Fred Henneke, Attorney & Counselor-At-Law
The issue of the impeachment of President Trump having been determined, the attention now turns to the issue of removal from office. It appears that the House of Representatives will vote on appointing “Managers”, aka Prosecutors, to present the reasons for the impeachment of the President to the Senate, sitting as a jury. The Managers will then formally and literally carry the two Articles of Impeachment from the House of Representatives chamber to the Senate Chamber. It’s not far. The ball is then in the Senate’s court.
Prior to beginning the trial of President Trump, the Senate will vote on the rules of the trial. Senator Mitch McConnell, the Senate Majority leader, wants to use the same rules as were followed for the trial of President Clinton. If his druthers prevail, and he has the votes to approve them, following the taking of the oath by Senators, the Managers will present their case and the President’s attorneys will present their rebuttal. The Senators cannot speak (make speeches) but can submit written questions to the Managers and President’s attorneys to be answered in writing., After both sides have made their case and the questions answered, the Senate will vote on whether or not to call witnesses or subpoena documents; majority rules. When all is said and done, the Senators vote; it takes 2/3rds of those present to remove the President from office, a very high bar. Given the present numbers of Democrats and Republicans in the Senate, 20 Republican senators would have to vote to remove the President if all Democrat Senators also voted to remove. The defection of that many Republicans is highly unlikely.

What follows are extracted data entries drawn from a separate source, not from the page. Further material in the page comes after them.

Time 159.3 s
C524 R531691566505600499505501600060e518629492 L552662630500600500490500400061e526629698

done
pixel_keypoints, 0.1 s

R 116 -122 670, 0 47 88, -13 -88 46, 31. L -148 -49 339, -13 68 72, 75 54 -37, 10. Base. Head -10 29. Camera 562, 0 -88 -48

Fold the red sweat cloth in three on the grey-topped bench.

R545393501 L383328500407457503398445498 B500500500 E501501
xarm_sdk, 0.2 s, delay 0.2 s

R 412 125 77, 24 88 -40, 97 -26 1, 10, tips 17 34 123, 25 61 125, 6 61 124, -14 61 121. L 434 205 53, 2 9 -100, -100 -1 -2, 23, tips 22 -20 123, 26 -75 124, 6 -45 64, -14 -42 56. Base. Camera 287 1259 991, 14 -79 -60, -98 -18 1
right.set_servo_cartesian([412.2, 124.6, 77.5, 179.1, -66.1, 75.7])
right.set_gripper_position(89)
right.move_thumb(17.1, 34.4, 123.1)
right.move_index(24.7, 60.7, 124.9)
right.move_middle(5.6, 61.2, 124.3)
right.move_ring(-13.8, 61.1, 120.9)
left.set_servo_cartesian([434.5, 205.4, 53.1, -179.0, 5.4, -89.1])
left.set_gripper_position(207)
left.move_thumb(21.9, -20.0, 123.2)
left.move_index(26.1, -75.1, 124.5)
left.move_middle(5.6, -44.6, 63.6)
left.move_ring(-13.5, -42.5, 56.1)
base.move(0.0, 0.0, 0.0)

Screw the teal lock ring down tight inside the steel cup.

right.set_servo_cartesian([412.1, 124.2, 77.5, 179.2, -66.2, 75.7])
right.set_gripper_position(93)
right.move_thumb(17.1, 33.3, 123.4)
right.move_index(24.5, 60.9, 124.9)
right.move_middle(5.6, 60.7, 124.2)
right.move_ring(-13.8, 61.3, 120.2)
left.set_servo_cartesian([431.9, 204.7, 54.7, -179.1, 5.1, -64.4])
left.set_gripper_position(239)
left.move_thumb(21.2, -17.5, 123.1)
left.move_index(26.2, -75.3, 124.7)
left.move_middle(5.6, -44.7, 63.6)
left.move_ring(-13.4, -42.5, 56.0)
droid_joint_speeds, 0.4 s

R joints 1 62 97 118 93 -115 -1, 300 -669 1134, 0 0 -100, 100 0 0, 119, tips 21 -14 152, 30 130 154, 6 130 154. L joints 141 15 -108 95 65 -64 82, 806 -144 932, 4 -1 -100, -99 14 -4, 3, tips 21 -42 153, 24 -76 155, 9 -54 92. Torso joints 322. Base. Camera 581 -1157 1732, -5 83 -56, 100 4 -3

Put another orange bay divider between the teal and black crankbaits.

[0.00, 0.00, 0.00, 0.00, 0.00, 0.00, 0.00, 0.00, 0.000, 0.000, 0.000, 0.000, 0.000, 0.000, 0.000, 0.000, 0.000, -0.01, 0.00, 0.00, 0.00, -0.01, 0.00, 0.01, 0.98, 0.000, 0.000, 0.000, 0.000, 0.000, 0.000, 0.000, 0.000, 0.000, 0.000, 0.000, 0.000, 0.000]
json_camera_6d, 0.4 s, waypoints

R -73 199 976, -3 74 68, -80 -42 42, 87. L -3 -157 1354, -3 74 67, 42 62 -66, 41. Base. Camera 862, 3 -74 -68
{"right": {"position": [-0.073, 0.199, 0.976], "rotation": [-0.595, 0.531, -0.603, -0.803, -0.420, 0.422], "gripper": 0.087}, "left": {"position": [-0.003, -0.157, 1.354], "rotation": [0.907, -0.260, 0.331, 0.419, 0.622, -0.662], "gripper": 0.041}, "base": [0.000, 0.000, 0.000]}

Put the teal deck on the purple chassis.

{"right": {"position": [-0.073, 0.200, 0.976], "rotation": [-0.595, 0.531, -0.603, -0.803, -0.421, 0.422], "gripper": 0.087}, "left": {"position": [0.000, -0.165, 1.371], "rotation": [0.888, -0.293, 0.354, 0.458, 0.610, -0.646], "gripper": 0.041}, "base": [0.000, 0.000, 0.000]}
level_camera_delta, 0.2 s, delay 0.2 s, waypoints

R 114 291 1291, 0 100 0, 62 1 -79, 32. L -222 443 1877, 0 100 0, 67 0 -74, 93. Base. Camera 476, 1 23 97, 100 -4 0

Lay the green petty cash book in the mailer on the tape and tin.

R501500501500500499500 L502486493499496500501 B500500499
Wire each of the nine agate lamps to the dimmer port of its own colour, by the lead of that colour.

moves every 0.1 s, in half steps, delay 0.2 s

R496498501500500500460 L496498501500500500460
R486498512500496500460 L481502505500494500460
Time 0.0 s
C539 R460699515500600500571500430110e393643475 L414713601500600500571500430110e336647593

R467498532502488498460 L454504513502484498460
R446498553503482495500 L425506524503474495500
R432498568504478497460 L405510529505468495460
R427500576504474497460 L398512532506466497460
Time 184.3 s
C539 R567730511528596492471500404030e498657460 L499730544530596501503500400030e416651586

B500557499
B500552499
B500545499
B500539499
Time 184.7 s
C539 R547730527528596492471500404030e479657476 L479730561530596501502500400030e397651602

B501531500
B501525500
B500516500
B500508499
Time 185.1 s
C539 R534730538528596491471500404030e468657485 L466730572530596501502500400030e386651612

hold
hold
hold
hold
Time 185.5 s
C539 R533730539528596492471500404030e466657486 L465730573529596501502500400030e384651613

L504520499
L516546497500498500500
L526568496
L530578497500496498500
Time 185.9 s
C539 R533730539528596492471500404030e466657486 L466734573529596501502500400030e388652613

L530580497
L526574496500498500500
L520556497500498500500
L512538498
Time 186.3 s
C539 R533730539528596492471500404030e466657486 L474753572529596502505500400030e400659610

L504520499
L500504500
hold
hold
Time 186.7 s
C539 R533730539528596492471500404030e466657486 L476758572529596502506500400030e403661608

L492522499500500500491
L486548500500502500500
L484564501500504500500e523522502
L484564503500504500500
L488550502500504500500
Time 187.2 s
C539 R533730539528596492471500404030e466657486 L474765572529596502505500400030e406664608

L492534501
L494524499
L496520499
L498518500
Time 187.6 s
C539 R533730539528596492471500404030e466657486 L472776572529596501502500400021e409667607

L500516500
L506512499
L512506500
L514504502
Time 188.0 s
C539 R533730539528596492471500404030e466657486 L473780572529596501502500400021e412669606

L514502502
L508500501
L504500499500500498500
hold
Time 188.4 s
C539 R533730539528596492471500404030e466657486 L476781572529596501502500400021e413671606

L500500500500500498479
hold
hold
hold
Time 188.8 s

Once the trial starts, the Senate can not take up any other business; the senators are compelled to attend every minute of the trial. That could hamper those four senators still vying for the Democrat nomination for president. No telling how long the trial will last.
Per the Constitution, the Chief Justice of the U.S. Supreme Court, presides over the trial of the President. He, or she, can have little impact upon the outcome. The Chief Justice will rule on objections to testimony or evidence but make no rulings on the subject of the trial.
The oath that the senators take as jurors is not the same one they took upon entering office. This one requires them to be “impartial”. Given the over-the-top partisanship in today’s ;politics, you would be hard pressed to find a senator that has not already made up his or her mind. The system certalnly sounds unworkable today but we should keep in mind that the Constitution makes no mention of political parties, much less mindless hyper partisanship. The Founding Fathers had much higher expectations of elected officials than we enjoy (?) today.
One might ask what Nancy :Pelosi gained by holding the Articles of Impeachment hostage in a futile attempt to put pressure on Senator McConnell to agree to call witnesses that might sway some Republican senators.The answer is Nothing, except to more clearly identify this impeachment as a partisan, electoral issue as opposed to a constitutional one. Sad but true.